4 - Introduction to probability distributions Flashcards
(11 cards)
What is the difference between supervised and unsupervised learning?
Supervised learning involves training a model on labeled data (input-output pairs), while unsupervised learning uses data without labels to find structure or patterns.
Define the bias-variance tradeoff in machine learning.
The bias-variance tradeoff is the balance between a model’s ability to generalize (low variance) and its accuracy on training data (low bias). High bias leads to underfitting, high variance to overfitting.
What is overfitting?
Overfitting happens when a model learns noise in the training data and performs poorly on unseen data.
What are decision trees?
Decision trees are predictive models that split data into branches to predict outcomes, using rules learned from features.
Define entropy in the context of decision trees.
Entropy measures the impurity or uncertainty in a dataset. In decision trees, it’s used to decide how to split the data.
What does a decision tree algorithm aim to do at each node?
It selects the attribute that provides the highest information gain to split the data.
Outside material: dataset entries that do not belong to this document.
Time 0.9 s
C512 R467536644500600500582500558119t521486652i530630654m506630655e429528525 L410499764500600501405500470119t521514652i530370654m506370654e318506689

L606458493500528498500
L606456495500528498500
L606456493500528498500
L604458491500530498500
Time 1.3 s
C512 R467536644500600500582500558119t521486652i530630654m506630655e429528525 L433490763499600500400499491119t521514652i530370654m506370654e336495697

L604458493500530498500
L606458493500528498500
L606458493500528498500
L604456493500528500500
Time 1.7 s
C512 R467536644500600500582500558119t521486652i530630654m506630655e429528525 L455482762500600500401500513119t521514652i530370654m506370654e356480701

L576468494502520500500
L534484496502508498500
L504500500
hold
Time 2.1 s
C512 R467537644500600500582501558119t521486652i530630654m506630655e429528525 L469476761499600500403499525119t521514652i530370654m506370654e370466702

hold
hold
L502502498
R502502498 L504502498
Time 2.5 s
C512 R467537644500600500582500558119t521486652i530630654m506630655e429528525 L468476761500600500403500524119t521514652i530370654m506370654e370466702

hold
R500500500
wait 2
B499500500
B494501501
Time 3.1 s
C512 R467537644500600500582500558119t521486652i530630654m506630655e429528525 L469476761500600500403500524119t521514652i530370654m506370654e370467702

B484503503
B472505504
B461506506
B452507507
What is the purpose of pruning in decision trees?
Pruning reduces the size of the decision tree by removing nodes that provide little predictive power, helping to prevent overfitting.
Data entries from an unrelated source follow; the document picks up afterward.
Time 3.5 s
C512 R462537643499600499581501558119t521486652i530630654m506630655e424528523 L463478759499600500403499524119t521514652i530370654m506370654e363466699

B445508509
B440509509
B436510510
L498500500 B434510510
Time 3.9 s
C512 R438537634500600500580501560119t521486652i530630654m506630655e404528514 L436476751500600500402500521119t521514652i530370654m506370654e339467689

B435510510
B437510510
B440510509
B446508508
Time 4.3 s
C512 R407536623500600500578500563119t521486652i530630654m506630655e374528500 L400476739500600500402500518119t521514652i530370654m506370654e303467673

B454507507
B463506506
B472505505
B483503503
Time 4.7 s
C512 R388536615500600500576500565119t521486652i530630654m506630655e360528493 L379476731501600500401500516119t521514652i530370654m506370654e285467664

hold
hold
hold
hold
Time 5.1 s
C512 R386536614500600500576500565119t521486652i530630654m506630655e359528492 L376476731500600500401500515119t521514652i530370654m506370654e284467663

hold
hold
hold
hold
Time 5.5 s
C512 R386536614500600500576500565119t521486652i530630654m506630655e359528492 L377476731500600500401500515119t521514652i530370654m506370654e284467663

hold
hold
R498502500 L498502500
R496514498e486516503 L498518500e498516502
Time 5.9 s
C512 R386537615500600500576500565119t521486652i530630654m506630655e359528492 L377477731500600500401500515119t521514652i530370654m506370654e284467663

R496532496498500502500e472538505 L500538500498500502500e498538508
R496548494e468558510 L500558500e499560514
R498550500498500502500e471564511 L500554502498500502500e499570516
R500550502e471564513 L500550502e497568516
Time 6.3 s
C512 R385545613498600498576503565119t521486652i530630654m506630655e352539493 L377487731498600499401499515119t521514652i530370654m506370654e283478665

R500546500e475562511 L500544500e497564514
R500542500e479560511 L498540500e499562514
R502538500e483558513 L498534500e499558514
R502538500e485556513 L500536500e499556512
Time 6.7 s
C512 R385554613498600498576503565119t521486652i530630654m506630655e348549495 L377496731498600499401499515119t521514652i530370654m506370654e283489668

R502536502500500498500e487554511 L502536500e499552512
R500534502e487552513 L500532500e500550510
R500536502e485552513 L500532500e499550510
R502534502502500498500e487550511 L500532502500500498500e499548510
What are the two main types of pruning?
Pre-pruning (early stopping): Stop tree growth early based on criteria like max depth or minimum samples per node.
Post-pruning (reduced error pruning): Grow the full tree first, then remove nodes that do not improve performance on validation data.
What is the ID3 algorithm?
ID3 (Iterative Dichotomiser 3) builds decision trees by selecting attributes that maximize information gain at each node.
How does ID3 handle numeric attributes?
ID3 requires discretization of numeric attributes — converting them into categorical bins or thresholds.
What’s a major limitation of ID3?
It can be overfit on noisy data and does not handle continuous attributes or pruning natively.